I had decided to make some homemade strawberry ice cream with some of the in season strawberries. I made a base, chopped up and puréed some strawberries, mixed it together and poured it into the freezer bowl for my ice cream maker. I switched it on. There is a horrible loud, grinding motor sound and the bowl did not turn. I tried again. Nothing.
I was instantly annoyed, because if you have ever used an ice cream maker before, you know that the mixture starts to freeze IMMEDIATELY. I quickly changed direction and scraped it out of the freezer bowl and into a regular freezer-safe container. I thought maybe I could get away with not churning it.
Can I? The short answer is that I’m not really sure. It was delicious, but hard as a freaking rock! This didn’t really surprise me, because homemade ice cream (especially strawberry ice cream) tends to do that regardless- and for my re-do, I was going to try and find a fix for it.
So after I scooped up a replacement machine, I did some reading- there were various potential solutions involving the milk vs. cream content, eggs, sugar, etc, but what really caught my idea was the idea of using a VERY SMALL of alcohol to keep it from freezing totally. I figured this was the easiest theory to test, and it seemed like the most logical one to me- you know, since alcohol doesn’t freeze. Duh. Why didn’t I think of that?
Worked like a charm!
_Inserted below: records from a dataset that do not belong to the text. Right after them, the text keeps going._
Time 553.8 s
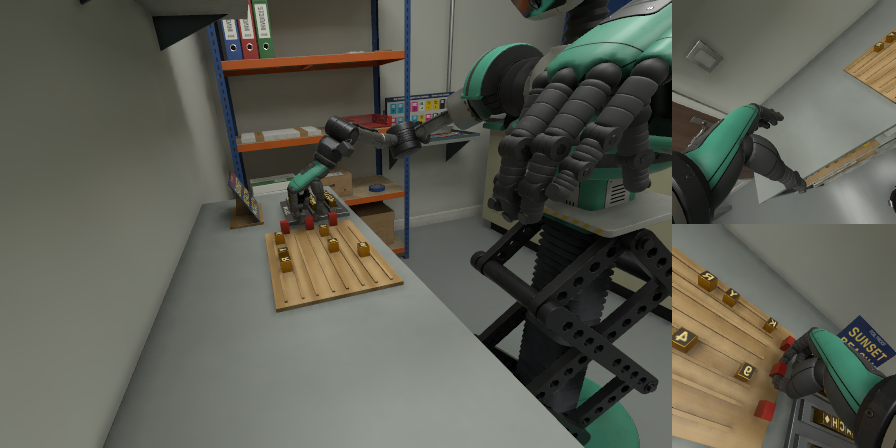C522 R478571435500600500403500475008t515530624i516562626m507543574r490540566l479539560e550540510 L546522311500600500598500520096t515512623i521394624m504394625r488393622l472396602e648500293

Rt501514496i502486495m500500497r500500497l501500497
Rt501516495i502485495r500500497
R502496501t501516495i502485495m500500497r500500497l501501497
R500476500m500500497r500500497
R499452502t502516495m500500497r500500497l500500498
The ice cream was scoopable and delicious- absolutely perfect!
Strawberry Ice Cream
- 2 cups whole milk
- 1 cup cream
- 1 tsp vanilla
- 1 cup sugar
- 4 cups fresh strawberries, coarsely mashed with a fork or potato masher
- 2 T vodka
- In a large mixing bowl, stir together the milk, cream and vanilla.
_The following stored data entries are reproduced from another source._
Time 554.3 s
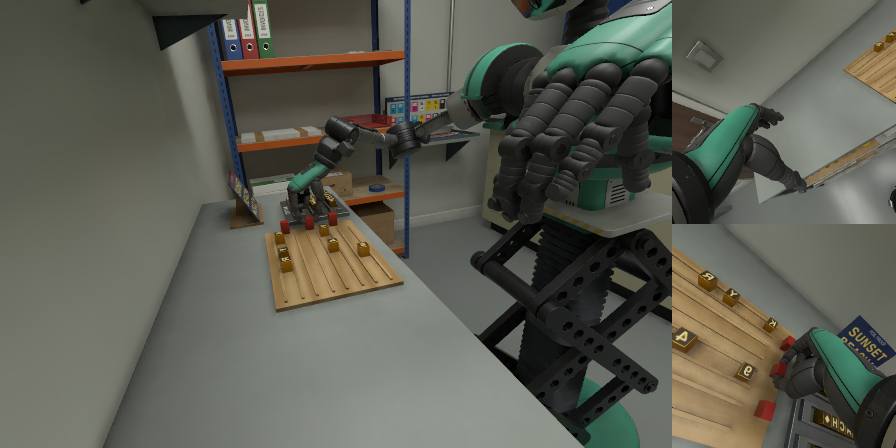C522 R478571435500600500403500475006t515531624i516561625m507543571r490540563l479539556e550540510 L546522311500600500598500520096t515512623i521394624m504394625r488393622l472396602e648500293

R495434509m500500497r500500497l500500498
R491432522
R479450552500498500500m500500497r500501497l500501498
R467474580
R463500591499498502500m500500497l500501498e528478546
- Whisk in the sugar until dissolved, then add in vodka. Set in the fridge to chill for 30-60 minutes.
- Pour the ice cream base into the ice cream maker according to manufacturer directions.
- When the ice cream has reached the consistency of whipped cream, add in the strawberries. When the ice cream looks mostly solid, transfer to a freezer-safe container to finish freezing before serving.